By HAL McCOY
Before he walked to the mound Friday afternoon, Cincinnati Reds pitcher Homer Bailey knew he would be the team’s Opening Day starter next Thursday against the Washington Nationals, Bailey’s first Opening Day assignment in his 11th year with the team.
If you subtract one inning from the six innings Bailey pitched Friday afternoon, Bailey was a stout performer.
But in baseball you can’t just throw away an inning, so it wasn’t an outstanding day for Bailey.
In the first, second, third, fifth and sixth, Bailey gave up no runs and four hits.
The fourth inning, though, was enough for the Cincinnati Reds to lose a 8-2 decision to the Colorado Rockies at Talking Stick at Salt River.
Bailey gave up five hits to the first five batters, including back-to-back home runs to Nolan Arenado and Carlos Gonzalez. That led to three runs that could have been much worse.
The Rockies gave Bailey two outs. Ian Desmond tried to go from first to third on a single and center fielder Billy Hamilton threw him out. Roberto Parra tried to steal third and Devin Mesoraco threw him out.
So Bailey’s work sheet was six innings, three runs, nine hits, one walk and two strikeouts. He threw 83 pitches, 56 for strikes.
The Reds had given Bailey a 2-0 lead in the third inning as Billy Hamilton emerged from his hitting cocoon. Hamilton led the game with a tripe over the center fielder’s head and scored on Jesse Winker’s single.

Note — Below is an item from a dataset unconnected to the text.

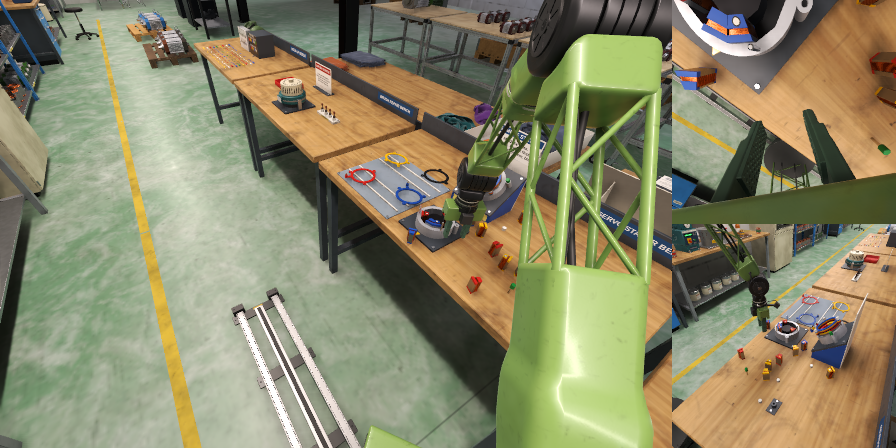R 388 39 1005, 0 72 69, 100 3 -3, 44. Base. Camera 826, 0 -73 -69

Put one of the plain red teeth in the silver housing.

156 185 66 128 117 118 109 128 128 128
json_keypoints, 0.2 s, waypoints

Bailey led the third with a double and Hamilton drove him home with a double. But that 2-0 lead evaporated in the fourth when the Rockies opened up on Bailey.
The Rockies pushed their lead to 5-2 in the seventh by scoring two runs on only one hit. Zack Weiss started the sixth and retired only two batters.
He hit Chris Ianetta with a pitch to open the inning and gave up a run-scoring double to Dave Dahl. He then loaded the bases and walked in a run to make it 5-2.
Kevin Quackenbush, a non-roster invitee who has been nearly perfect all spring, gave up his first earned runs of the exhibition season by yielding three runs and three hits in the eighth inning.
After getting two runs and four hits in the first three innings, the Reds scored no runs and two hits over the final six innings.
Hamilton was the only Reds hitter with more than one hit and the Reds struck out 13 times.
Before the game, the Reds did some roster cleaning. They optioned pitchers Robert Stephenson and Jackson Stephens to Class AAA Louisville.
And they re-assigned to minor league camp pitcher Dylan Floro, pitcher Tanner Rainey, catcher Joe Hudson, infielder-outfielder Rosell Herrara, outfielder Ben Revere and outfielder Mason Williams. Veteran lefthanded relief pitcher Oliver Perez was released.
Although manager Bryan Price hasn’t made it official, it appears the rotation to start the season will be Bailey, Luis Castillo, Amir Garrett, Sal Romano and Tyler Mahle.
But with off days, the team will only need four starters through the first two turns through the rotation.